En el Arco Mediterráneo, al que me honro en pertenecer, somos muy dados a fabricarnos actividades lúdico-festivas en las que intervienen fuerzas antagónicas que luchan y se enconan representando batallas y escaramuzas acaecidas tiempo atrás. Lo más habitual es que en esos fastos aparezcan las fuerzas moras y cristianas rivalizando, antes en sus bélicos esfuerzos, ahora en riqueza de ropajes y suntuosidad de desfiles y recintos festeros. Todo ello se acompaña de grandes alardes pirotécnicos, arropados de inefables espectáculos de luz y sonido.

Pues bien, a finales de Septiembre le tocó el turno festero a mi ciudad. Claro que por aquí no usamos de los clonados "Moros y Cristianos" que tan amplia difusión tienen. En esta bendita y anciana tierra costera nos hacemos eco de la respuesta bélica de la imperial Roma al púnico atrevimiento del desafiante general cartaginés Aníbal. Sí. Hablo de aquel militar de Cartago (Túnez, por cierto), que plantó cara al augusto imperio (anticipándose a Astérix y Obélix) y, con elefantes incluidos, cruzó los Alpes y derrotó a las casi invencibles legiones en Tesino, Trebia, Trasimeno y Cannas, antes de pagar su agotada insolencia en la batalla de Zama.

Vengo con esto a deciros que en Cartago Nova se juega a "Cartagineses y Romanos", conmemorando que hace algo más de 2.200 años Escipión el Africano tuvo que poner en juego toda la potencia conjunta de Legiones y Armada de Roma para conquistar este trocito de Hispania que "resistía aún al invasor". Y lo celebramos con desfiles, brillantes armaduras, vibrantes desembarcos, rudas batallas, circo romano, bodas púnicas, campamento festero, música, juerga, comida y alcohol ... Comm'il faut, c'est vrai.

Todo es perfecto. Viva la diversión.

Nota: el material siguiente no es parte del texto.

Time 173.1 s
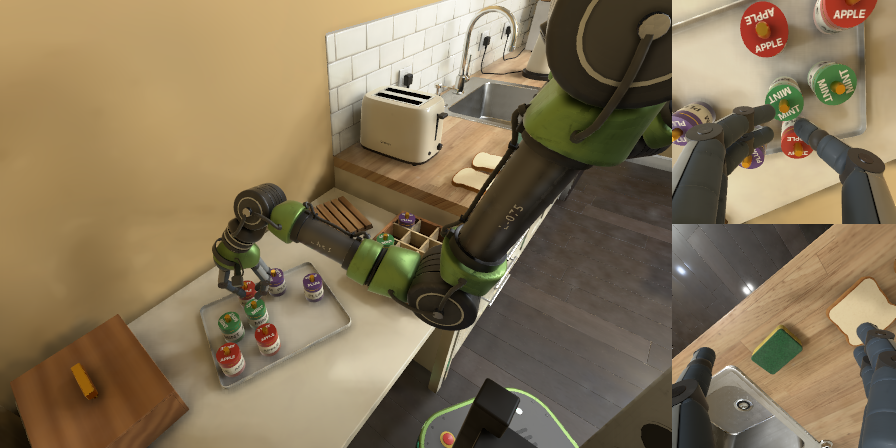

Pero a mí me sigue acojonando, entre divertido e irónico, la extraña figura que apareja el funcionario pequeñito, tímido y de huidiza mirada que me atendiera hace pocos días en un organismo oficial, convertido por mor de la vorágine histórica en un tonante Tribuno bajo cuyo encendido y marcial verbo las tropas parecen a punto de escalar las murallas. O quedo convertido en estatua de sal al percibir a la comedida secretaria del arquitecto vecino, transformada en feroz Amazona de Uxama, sedienta de sangre romana, arengar a sus huestes enarbolando la refulgente falcata ibérica y con los ojos poseídos de venganza.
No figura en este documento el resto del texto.